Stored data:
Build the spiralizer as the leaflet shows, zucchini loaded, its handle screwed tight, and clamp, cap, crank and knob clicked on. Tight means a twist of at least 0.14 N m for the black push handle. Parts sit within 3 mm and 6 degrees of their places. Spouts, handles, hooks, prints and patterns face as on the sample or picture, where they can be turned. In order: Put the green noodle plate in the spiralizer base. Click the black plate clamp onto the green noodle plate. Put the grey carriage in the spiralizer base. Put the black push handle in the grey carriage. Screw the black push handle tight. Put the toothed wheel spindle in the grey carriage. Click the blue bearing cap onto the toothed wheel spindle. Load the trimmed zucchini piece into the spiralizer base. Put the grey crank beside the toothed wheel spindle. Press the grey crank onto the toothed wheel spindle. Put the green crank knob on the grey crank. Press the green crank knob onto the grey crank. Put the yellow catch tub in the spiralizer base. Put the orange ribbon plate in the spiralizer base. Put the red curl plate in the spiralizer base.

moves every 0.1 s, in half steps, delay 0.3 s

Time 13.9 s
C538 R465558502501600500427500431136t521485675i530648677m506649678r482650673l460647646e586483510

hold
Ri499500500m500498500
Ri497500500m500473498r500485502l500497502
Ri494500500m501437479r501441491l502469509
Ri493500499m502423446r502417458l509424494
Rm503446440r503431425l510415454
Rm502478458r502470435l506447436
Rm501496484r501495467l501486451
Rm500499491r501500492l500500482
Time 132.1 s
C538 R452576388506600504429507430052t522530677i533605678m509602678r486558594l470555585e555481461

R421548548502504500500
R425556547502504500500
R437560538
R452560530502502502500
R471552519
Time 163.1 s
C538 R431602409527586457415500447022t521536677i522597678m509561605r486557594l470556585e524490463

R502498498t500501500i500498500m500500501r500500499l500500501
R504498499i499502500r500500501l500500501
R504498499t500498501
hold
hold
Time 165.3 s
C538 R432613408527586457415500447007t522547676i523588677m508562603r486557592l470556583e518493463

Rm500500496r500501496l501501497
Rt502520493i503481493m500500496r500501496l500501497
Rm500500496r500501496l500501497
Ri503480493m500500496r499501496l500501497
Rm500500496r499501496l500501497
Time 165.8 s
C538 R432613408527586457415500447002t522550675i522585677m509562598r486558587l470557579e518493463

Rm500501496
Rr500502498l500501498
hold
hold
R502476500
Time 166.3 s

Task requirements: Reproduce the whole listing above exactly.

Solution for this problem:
Build the spiralizer as the leaflet shows, zucchini loaded, its handle screwed tight, and clamp, cap, crank and knob clicked on. Tight means a twist of at least 0.14 N m for the black push handle. Parts sit within 3 mm and 6 degrees of their places. Spouts, handles, hooks, prints and patterns face as on the sample or picture, where they can be turned. In order: Put the green noodle plate in the spiralizer base. Click the black plate clamp onto the green noodle plate. Put the grey carriage in the spiralizer base. Put the black push handle in the grey carriage. Screw the black push handle tight. Put the toothed wheel spindle in the grey carriage. Click the blue bearing cap onto the toothed wheel spindle. Load the trimmed zucchini piece into the spiralizer base. Put the grey crank beside the toothed wheel spindle. Press the grey crank onto the toothed wheel spindle. Put the green crank knob on the grey crank. Press the green crank knob onto the grey crank. Put the yellow catch tub in the spiralizer base. Put the orange ribbon plate in the spiralizer base. Put the red curl plate in the spiralizer base.

moves every 0.1 s, in half steps, delay 0.3 s

Time 13.9 s
C538 R465558502501600500427500431136t521485675i530648677m506649678r482650673l460647646e586483510

hold
Ri499500500m500498500
Ri497500500m500473498r500485502l500497502
Ri494500500m501437479r501441491l502469509
Ri493500499m502423446r502417458l509424494
Rm503446440r503431425l510415454
Rm502478458r502470435l506447436
Rm501496484r501495467l501486451
Rm500499491r501500492l500500482
Time 132.1 s
C538 R452576388506600504429507430052t522530677i533605678m509602678r486558594l470555585e555481461

R421548548502504500500
R425556547502504500500
R437560538
R452560530502502502500
R471552519
Time 163.1 s
C538 R431602409527586457415500447022t521536677i522597678m509561605r486557594l470556585e524490463

R502498498t500501500i500498500m500500501r500500499l500500501
R504498499i499502500r500500501l500500501
R504498499t500498501
hold
hold
Time 165.3 s
C538 R432613408527586457415500447007t522547676i523588677m508562603r486557592l470556583e518493463

Rm500500496r500501496l501501497
Rt502520493i503481493m500500496r500501496l500501497
Rm500500496r500501496l500501497
Ri503480493m500500496r499501496l500501497
Rm500500496r499501496l500501497
Time 165.8 s
C538 R432613408527586457415500447002t522550675i522585677m509562598r486558587l470557579e518493463

Rm500501496
Rr500502498l500501498
hold
hold
R502476500
Time 166.3 s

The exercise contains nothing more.